Janet smiled thinly, and nodded toward the porch.
“That’s been taken care of,” she said, and I looked over and saw it was true.
The porch was empty. While we were talking, Gudrun had collected my things, William’s bird—and carried them all inside.
“I’ve got lots to do,” said Janet. “Talk to your great-granddaughters. She . . . your sister can wait.”
Janet left just as her girls arrived. I made a smile for them, and gave them both hugs, and asked them only a few questions before they set in with their talk.
Amanda was enrolled in a basketball program and she was very good at it, thank you very much. Lizzie was learning how to play chess and she wasn’t very good yet, but would be soon. Amanda and Lizzie were both fond of a series of novels about a girl a few years older than they were, and her lover, a young man a few years older than she. According to Lizzie, Amanda had let a boy who was also a few years older than she kiss her, and when Amanda shouted no, Lizzie said all right, Amanda had kissed the boy, and asked if that was better? I believe Lizzie was trying to shock me, but it didn’t work.
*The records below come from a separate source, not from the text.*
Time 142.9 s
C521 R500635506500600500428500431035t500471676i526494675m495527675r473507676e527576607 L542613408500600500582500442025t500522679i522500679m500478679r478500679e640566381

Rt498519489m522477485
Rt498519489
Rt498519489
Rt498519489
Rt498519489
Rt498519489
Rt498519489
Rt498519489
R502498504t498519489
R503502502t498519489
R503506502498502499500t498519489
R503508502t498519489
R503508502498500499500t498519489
“Are you going to cook today?” asked Lizzie, and Mandy said, “You don’t have to,” and thought about what she said, and added, “I didn’t mean that I don’t like your food,” which scarcely made matters better.
“We’ll see how it goes,” I said.
“Mandy means you can let Granny Gudrun do it if you’re too tired,” said Lizzie.
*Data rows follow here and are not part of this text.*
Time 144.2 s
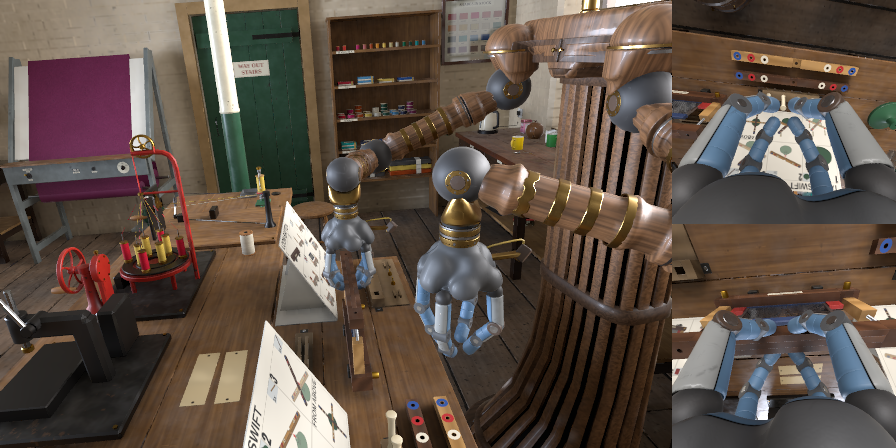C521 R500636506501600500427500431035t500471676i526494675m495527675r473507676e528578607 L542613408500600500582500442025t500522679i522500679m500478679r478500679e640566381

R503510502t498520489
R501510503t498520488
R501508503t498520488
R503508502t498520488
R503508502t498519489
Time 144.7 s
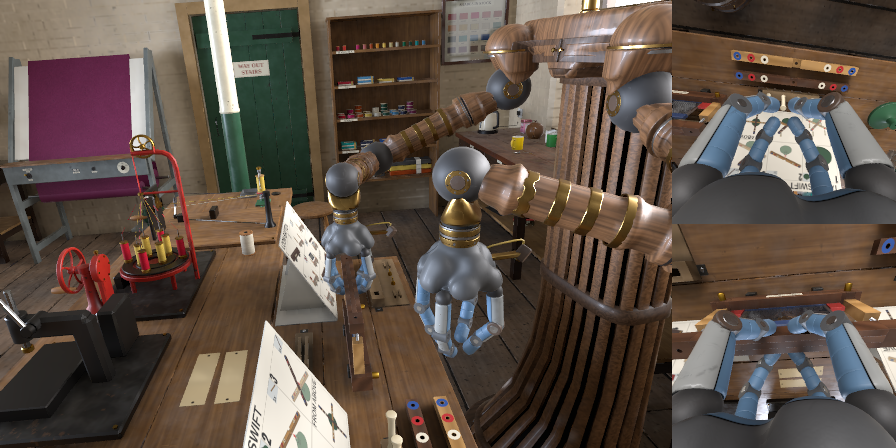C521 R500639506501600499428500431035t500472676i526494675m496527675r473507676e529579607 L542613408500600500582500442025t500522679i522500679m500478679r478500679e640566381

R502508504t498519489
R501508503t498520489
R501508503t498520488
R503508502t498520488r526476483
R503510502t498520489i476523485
“I don’t think that would do,” I said, and lied: “The recipes take two to make their magic work.”
“Magic!” said Lizzie. “Black magic!” Her sister shushed her.
“It’s just cooking,” said Mandy, and then she said to me: “It’s not black magic.” And after a heartbeat or so, she asked:
“Are you angry with us?”
Now that made me smile. Mandy had put her arm around Lizzie and her eyes were round. Lizzie was a step behind her sister, but as I watched, tendrils of worry crossed her face, like cloud over moon.
“I’m not angry,” I said finally. “I’m not tired either. I had a wonderful nap in your Uncle William’s truck on the way up. I’m ready for whatever the night brings. Black magic or not.”
Mandy tried to smile, tried to laugh, failed at both. Lizzie did better just keeping quiet. I could barely see her trembling as I heard the familiar f
ootsteps approaching behind me.
“You’re good girls,” I said. “You can run along now.”
“They don’t have to be told twice,” said Gunnar as he stepped around the chair and bent to give me a kiss. “Help your mother!” he called after them as his daughters ran toward their family’s van.
Gunnar opened a canvas chair beside me and sat in it.
“You look good,” I said, and I wasn’t lying. Gunnar’s daughters had grown beyond recognition, splendid little weeds that they were; Janet’s sunburned face was gradually taking on the texture of cowhide, and she was, to be honest, going to fat. Yet Gunnar—here was the same handsome, strapping lad I’d hugged the last time we’d gathered here. He had cut off most of his long blond hair, and shaved the little pirate beard he’d been so proud of. Past that—the years had treated my eldest grandson tenderly. One might even say neglectfully.
“I don’t know what you said. But you scared the noses off my girls,” he said.